It's not clear-cut, either. If you turn around and the group continues, and they don't die, it's really hard to accept that you made the right choice. Just because they got lucky and survived, sometimes the right choice was still to turn around. But there's no certainty, and it's hard not to second-guess your choices.

3 comments

Tangential, but a while ago I got really into sports gambling - mostly golf. And a rather unique thing about golf is that there are over 100 players in the field, and only one can win (and obviously there are other things to bet on besides the winner) but it's supremely important to internalize the fact that you can make very good decisions and still lose most of the time. You can't tell how your strategy has played out until you've got enough trials under your belt.

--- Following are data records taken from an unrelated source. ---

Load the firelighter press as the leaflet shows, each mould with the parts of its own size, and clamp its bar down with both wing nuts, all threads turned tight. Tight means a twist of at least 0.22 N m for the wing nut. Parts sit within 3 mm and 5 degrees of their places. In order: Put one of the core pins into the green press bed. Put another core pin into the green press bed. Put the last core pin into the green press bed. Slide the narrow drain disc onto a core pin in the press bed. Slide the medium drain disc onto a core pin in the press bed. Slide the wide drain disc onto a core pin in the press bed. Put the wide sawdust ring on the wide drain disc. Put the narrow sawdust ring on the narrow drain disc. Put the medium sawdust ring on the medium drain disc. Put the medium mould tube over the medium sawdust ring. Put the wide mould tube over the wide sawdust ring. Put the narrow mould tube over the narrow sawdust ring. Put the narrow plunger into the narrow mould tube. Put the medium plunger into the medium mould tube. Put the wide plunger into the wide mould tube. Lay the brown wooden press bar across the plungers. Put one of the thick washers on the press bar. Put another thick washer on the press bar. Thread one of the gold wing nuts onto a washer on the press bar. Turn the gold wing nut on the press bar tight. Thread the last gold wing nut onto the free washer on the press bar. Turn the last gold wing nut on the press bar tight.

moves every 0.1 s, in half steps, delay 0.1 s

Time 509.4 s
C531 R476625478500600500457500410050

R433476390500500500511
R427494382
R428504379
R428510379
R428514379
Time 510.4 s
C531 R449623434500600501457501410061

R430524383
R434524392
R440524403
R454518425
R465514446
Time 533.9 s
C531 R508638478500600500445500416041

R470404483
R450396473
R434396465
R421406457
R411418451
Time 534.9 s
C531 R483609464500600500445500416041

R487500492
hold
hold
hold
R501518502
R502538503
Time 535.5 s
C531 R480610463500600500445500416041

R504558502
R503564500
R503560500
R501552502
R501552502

In any situation where you're trying to make a prediction, the best you can do is to make a decision based on available information, and then try to update based on outcomes, but being wrong in retrospect is absolutely not equal to having made a bad choice. It's, frankly, shocking to me how often someone will witness one bad outcome and accuse the person involved of being an idiot and making the obviously wrong choice.

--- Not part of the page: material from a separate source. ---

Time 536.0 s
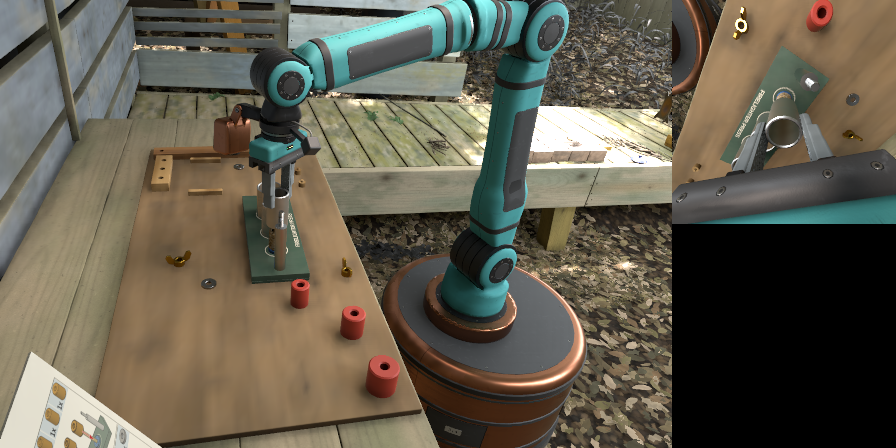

There is a fair amount of research into group dynamics and group decision making, specifically in the context of alpinism. For example [1], written in English, from the "Berg und Steigen" blog.

In general, I can't recommend German-language "Berg und Steigen" magazine enough. It's focuses on safety and risk management in mountain-related activities (mountaineering, indoor/outdoor climbing, skiing, ski touring, mountain biking, ...). Older issues become completely freely accessible in their archive [2].

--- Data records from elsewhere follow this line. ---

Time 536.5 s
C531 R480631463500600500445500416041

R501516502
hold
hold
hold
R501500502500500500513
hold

[1] https://www.bergundsteigen.blog/human-factor-and-decision-ma... [2] https://www.bergundsteigen.at/?module=archiv/ausgaben

The American Alpine Club produces an annual publication called "Accidents in North American Mountaineering" that collects and presents case studies of climbing[1] accidents, often with some analysis.

When I was a more active climber, I read it religiously every year. It was very interesting and I definitely learned some important safety lessons I put to good use in my own activities.

[1] All types, not just mountaineering

Same. Had a very successful expedition on Denali; until we reached high camp. Making great time, beautiful conditions, strong team, great chemistry, and very little issues with altitude.

Then, the shiteth has hitteth the fan. Socked in for a few days with no weather window. Had to bail, with the summit in reach.

Lesson learned, the mountain will always be there.

Try "the shite hitteth the fan" or "the shite hath hit the fan", although I'd probably go with "the shite doth hit the fan".
To wit:

'the shit hit the fan' → 'the shite hit the fan'

'the shit hits the fan' → 'the shite hitteth the fan'

'the shit has hit the fan' → 'the shite hath hit the fan'

You could also throw in an archaic alternate spelling of 'hit' ('hitt' or 'hitte') or 'fan' ('fann' or 'fanne'). Or spell 'the' as 'ye', though that's really older than the Shakespeare/King James Bible thing, and it's always pronounced as 'the', with no 'y' sound https://en.wikipedia.org/wiki/Thorn_(letter) .

"fan the shite doth hit"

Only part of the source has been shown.